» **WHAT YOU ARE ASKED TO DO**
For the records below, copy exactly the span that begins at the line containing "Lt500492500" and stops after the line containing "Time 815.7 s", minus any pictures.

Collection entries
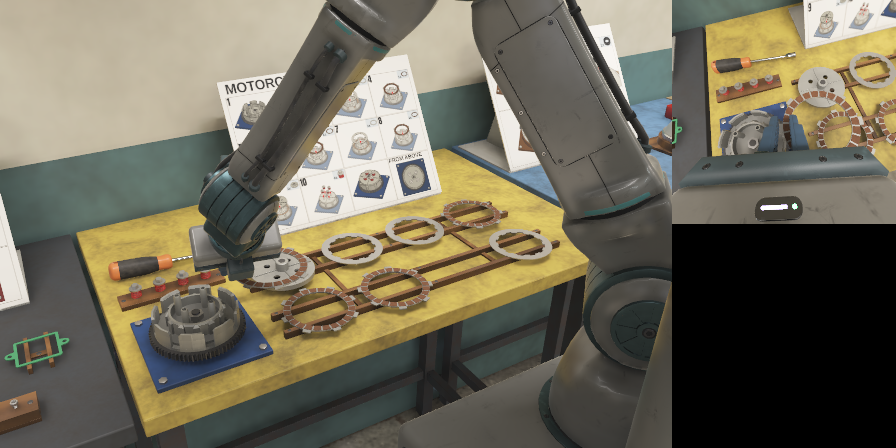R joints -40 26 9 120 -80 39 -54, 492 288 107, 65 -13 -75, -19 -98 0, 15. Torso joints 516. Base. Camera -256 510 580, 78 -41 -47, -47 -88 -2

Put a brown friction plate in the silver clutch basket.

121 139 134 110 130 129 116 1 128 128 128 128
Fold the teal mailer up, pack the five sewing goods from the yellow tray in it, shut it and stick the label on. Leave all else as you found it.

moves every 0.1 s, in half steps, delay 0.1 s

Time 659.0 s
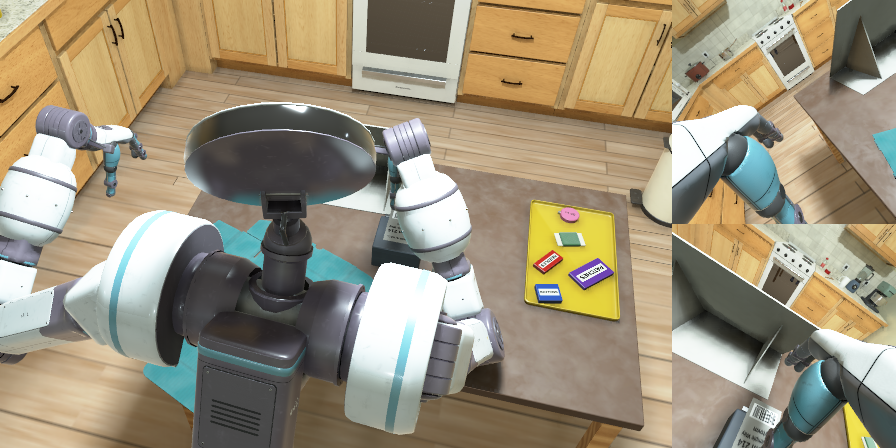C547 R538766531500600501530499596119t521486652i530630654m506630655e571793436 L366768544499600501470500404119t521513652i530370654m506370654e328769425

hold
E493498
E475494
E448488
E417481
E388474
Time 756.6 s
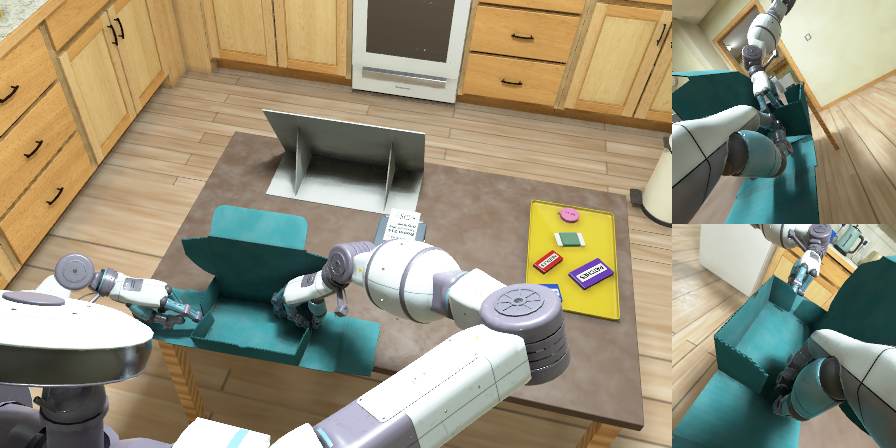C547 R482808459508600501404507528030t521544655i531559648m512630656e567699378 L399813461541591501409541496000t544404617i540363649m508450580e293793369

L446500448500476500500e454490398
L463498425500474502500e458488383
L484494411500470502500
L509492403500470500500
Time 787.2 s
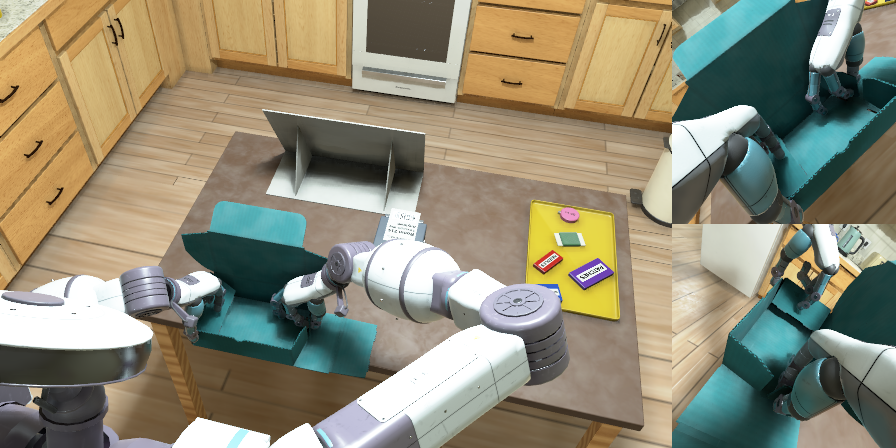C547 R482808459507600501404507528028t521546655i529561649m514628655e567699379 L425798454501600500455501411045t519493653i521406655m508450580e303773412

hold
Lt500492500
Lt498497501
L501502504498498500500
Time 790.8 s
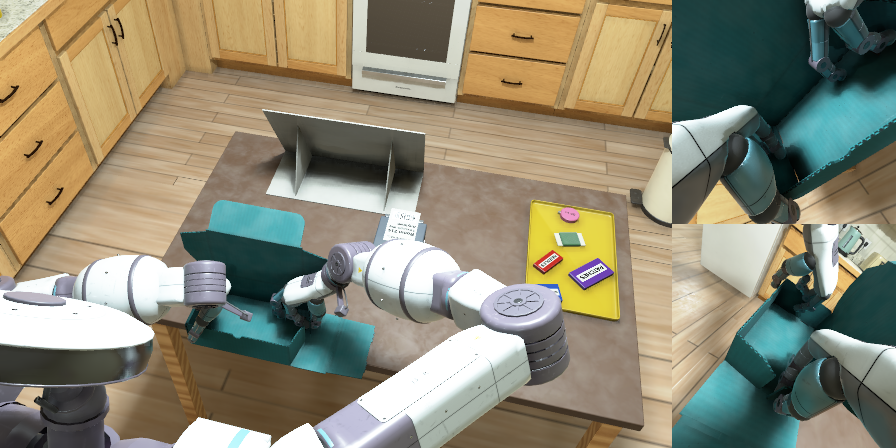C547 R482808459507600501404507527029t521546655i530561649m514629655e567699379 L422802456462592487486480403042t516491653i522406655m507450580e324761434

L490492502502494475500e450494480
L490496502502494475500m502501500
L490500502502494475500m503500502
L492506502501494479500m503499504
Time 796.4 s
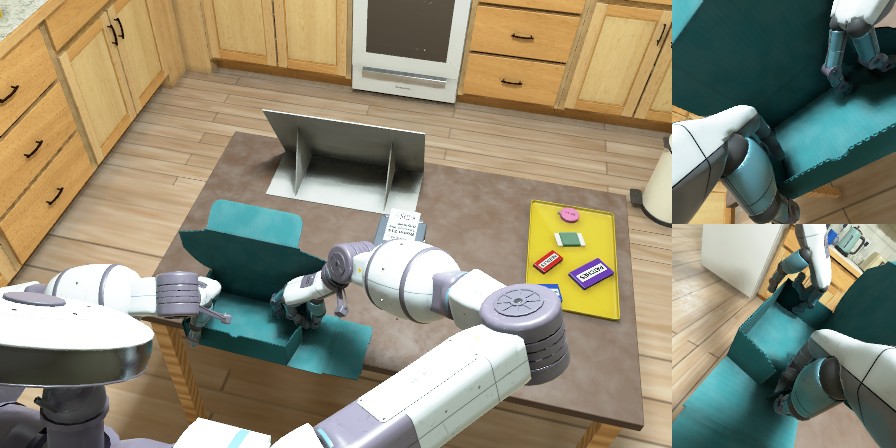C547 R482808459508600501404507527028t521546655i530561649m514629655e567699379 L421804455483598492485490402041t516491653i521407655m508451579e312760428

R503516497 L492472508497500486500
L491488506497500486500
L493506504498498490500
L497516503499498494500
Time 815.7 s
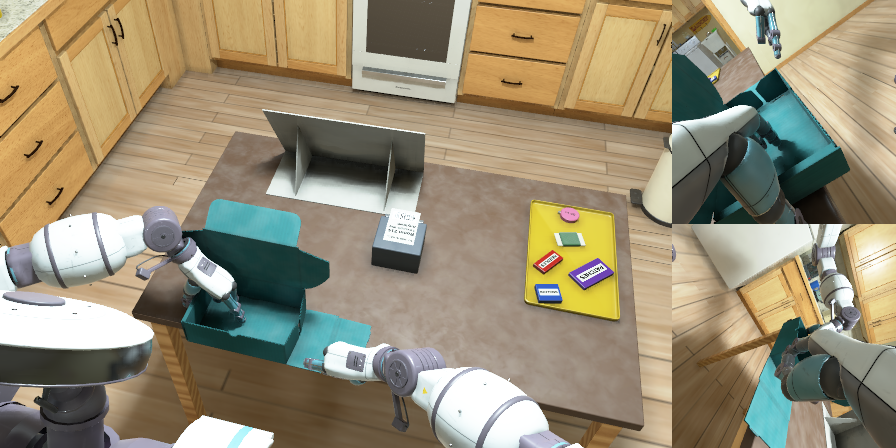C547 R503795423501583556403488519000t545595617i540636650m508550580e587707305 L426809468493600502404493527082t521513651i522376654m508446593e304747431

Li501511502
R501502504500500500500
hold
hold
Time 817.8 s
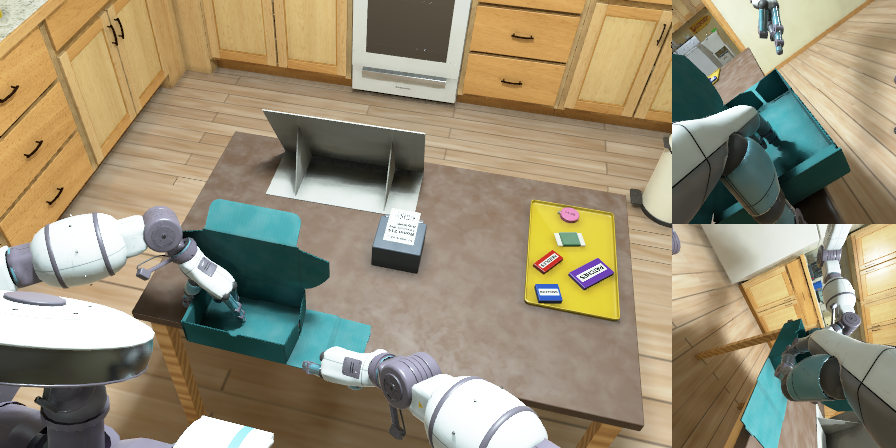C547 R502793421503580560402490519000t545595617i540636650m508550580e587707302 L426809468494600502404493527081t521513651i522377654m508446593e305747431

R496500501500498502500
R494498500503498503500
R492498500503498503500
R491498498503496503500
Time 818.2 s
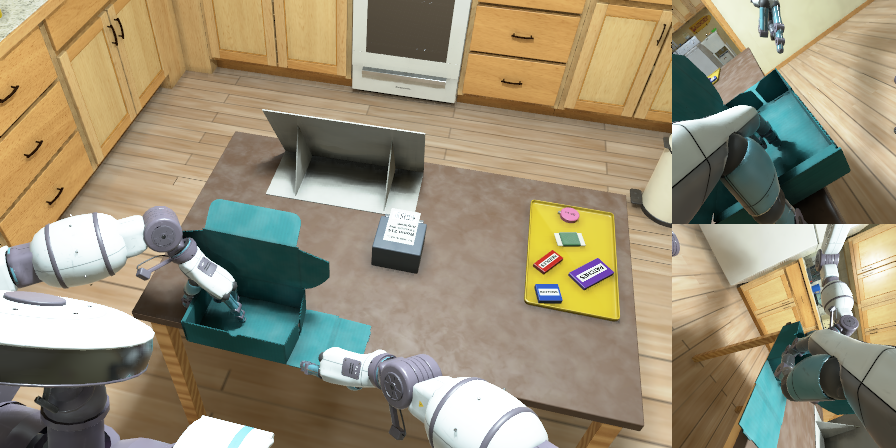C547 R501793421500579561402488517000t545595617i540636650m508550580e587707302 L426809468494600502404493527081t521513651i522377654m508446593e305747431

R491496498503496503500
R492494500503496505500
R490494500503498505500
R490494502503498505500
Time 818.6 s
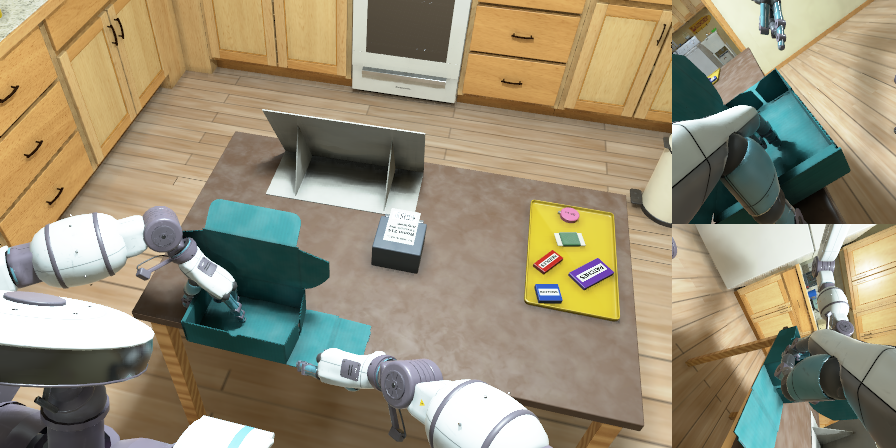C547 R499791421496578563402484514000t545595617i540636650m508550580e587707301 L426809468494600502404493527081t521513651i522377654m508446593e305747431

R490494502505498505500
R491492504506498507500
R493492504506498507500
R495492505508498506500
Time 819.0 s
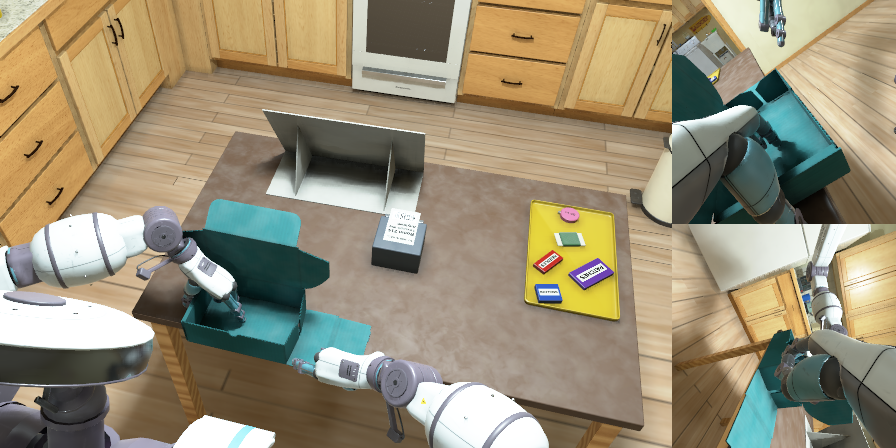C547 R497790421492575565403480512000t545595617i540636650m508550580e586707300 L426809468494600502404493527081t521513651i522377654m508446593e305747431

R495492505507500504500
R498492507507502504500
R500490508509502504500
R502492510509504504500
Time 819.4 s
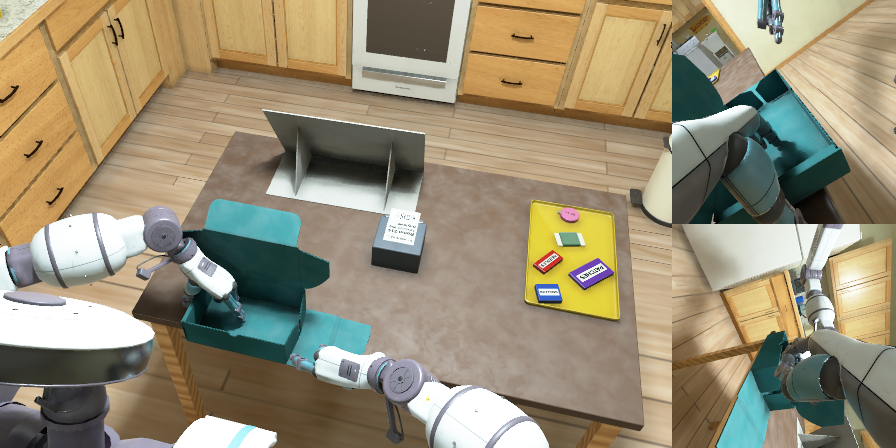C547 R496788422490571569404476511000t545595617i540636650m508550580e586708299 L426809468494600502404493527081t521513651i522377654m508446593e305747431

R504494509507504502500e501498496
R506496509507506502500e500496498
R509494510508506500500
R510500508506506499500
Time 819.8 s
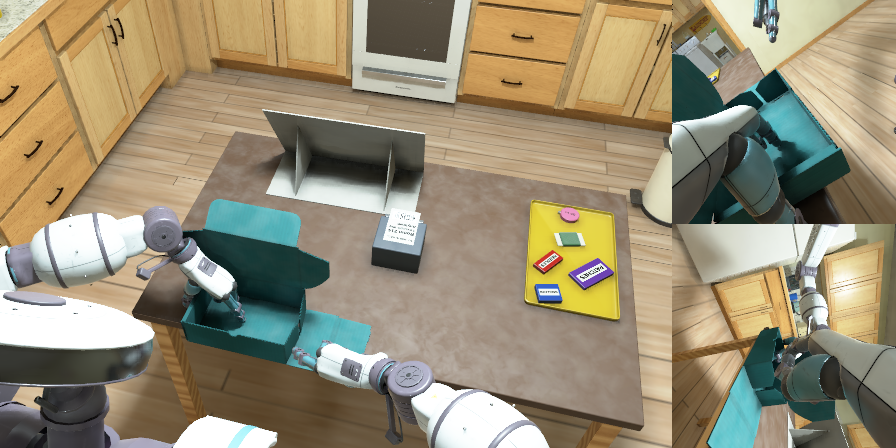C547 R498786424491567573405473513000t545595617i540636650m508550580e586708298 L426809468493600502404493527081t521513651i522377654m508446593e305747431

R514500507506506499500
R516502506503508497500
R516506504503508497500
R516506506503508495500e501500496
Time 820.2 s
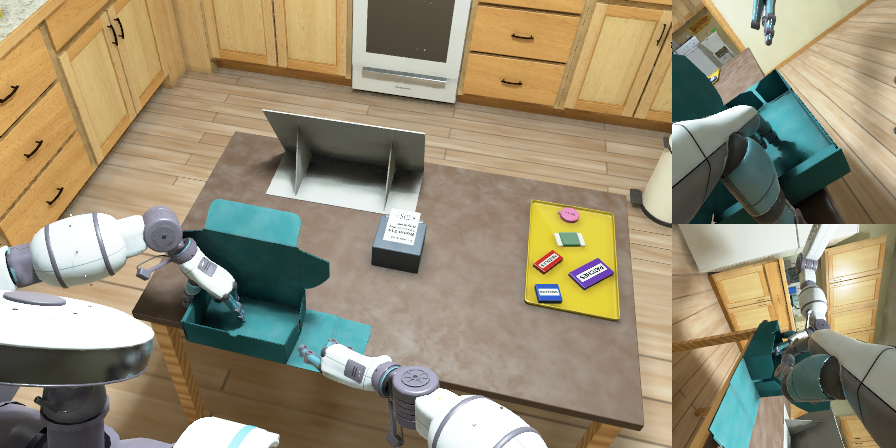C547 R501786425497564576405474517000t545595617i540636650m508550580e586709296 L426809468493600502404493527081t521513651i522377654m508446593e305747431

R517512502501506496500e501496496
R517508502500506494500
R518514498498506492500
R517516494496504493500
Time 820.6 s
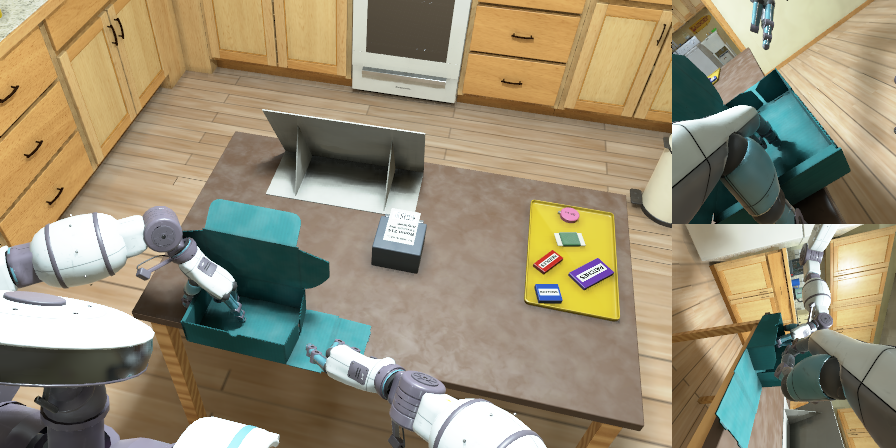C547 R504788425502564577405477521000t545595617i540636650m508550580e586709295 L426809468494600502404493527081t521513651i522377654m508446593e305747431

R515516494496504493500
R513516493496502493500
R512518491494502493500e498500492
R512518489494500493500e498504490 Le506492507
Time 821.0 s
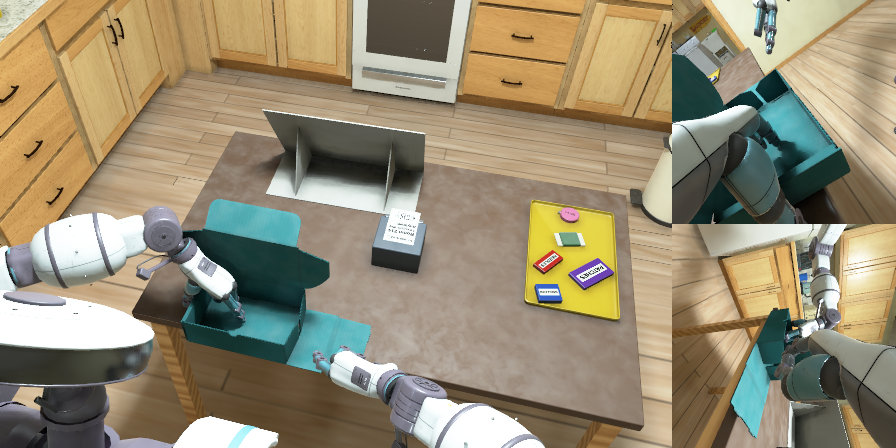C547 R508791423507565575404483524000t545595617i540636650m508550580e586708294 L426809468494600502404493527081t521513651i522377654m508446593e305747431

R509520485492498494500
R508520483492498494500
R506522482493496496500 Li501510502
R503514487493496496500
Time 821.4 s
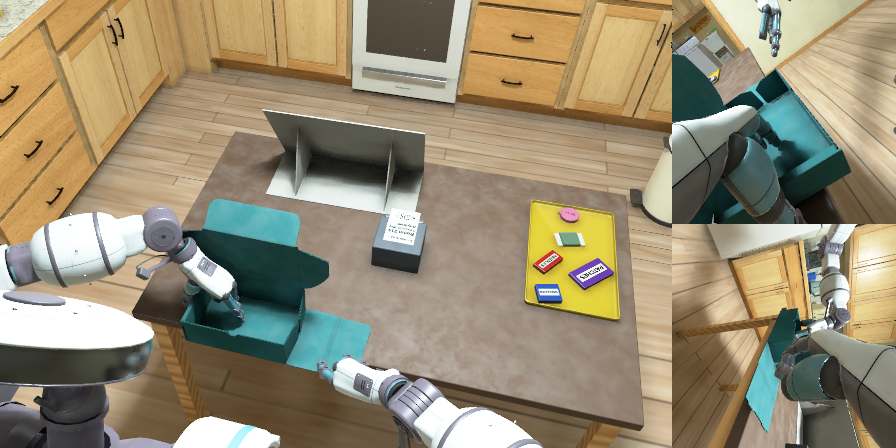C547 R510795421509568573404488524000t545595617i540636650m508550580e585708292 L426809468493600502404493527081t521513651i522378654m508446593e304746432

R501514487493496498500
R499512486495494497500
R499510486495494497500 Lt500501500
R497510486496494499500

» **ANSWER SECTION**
Lt500492500
Lt498497501
L501502504498498500500
Time 790.8 s
C547 R482808459507600501404507527029t521546655i530561649m514629655e567699379 L422802456462592487486480403042t516491653i522406655m507450580e324761434

L490492502502494475500e450494480
L490496502502494475500m502501500
L490500502502494475500m503500502
L492506502501494479500m503499504
Time 796.4 s
C547 R482808459508600501404507527028t521546655i530561649m514629655e567699379 L421804455483598492485490402041t516491653i521407655m508451579e312760428

R503516497 L492472508497500486500
L491488506497500486500
L493506504498498490500
L497516503499498494500
Time 815.7 s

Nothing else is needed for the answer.